Context
After developing our NGS pipeline, we observed that while our sensitivity is 100%, we also call many False Positive (FP) variants. Upon examining these FPs, I identified two combined approaches that can effectively detect the majority of these FP variants without eliminating True Positives (TP).
- The first approach:
Calculate the mapping quality of the reads that support the ALT. Calculate the mapping quality of the reads that support the REF. Calculate the difference: (mapping quality of the reads that support the ALT) - (mapping quality of the reads that support the REF). Results show that a group of FP variants can be detected because these FPs occur due to mapping errors when sequencing genes with sequences similar to pseudogenes (e.g., NF1). See the plot below:
The three homozygous TPs on the top right are there because this approach doesn't work with variants where VAF is 100%. I need to improve my code but I am not worried about these cases. The FP with a ~85% VAF is caused by a PCR error. Nothing can be done with these cases because both reads show high quality. The group of FPs with a ~45% VAF are variants called due to poly-T tracks. Nothing can be done with these cases either.
- The second approach
The second approach is similar but uses the base quality score instead of the mapping quality.
Results show that when the sequencing machine makes errors, a lower Q score value is assigned compared to when the machine does not make errors.
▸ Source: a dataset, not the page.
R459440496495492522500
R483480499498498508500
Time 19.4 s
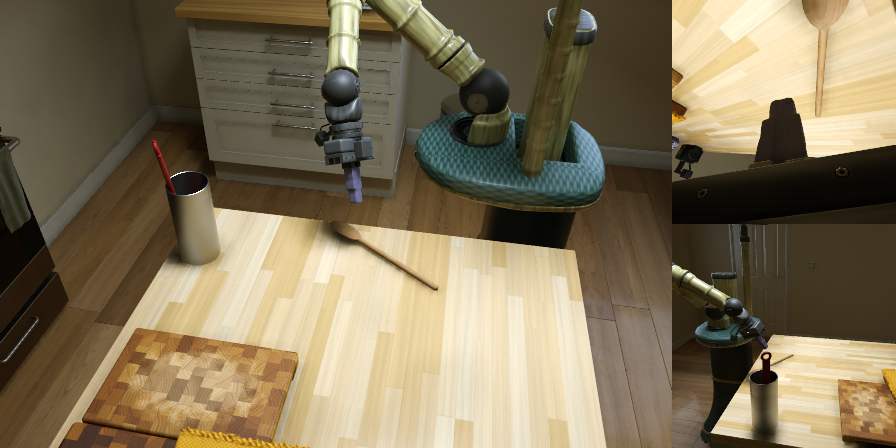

The differences between the reads that support the REF and the reads that support the ALT can be considered when detecting FPs without eliminating TPs. See plot below:
Combining both approaches, I can filter and detect FPs and TPs at least in the training data I have. These reads come from Amplicon analysis and this approach works well for both constitutional and somatic analysis.
A cutoff of 4 for the mean mapping quality and a cutoff of 5 for the mean base quality score in the plot will filter TPs and FPs quite successfully.
The problem and question:
Instead of estimating by eye, I have been working with statistical tests. For instance, GATK has VariantAnnotator with the option BaseQualityRankSumTest that can implement my second approach to annotate variants by taking the differences in base quality scores and applying a Mann-Whitney-Wilcoxon Rank Sum Test. The outcome provides a numerical value. Values close to 0 mean that there are no differences between the quality of the base calls of the reads that support the REF and those that support the ALT. The problem is that this is not working for me. The following plot shows the same data but now displays the BaseQualityRankSumTest on the Y-axis:
I have also tried to calculate Youden's J Statistic: Calculate Youden's J statistic (tpr - fpr) to find the optimal threshold. However, the value that returns is useless because it is completely out of the range (e.g. for the mapping quality is 37.
What am I doing wrong??
Just commenting, but this is really really clever. Nice work! I would imagine you are going to have to work closely with a bio-statistician to get a reliable answer on this.
Thanks for your comment. Interestingly, the same statistical test works for the MappingQualityRankSumTest. The Z score I get from the mapping quality split FP and TP nicely and I can take this info to determine FP variants.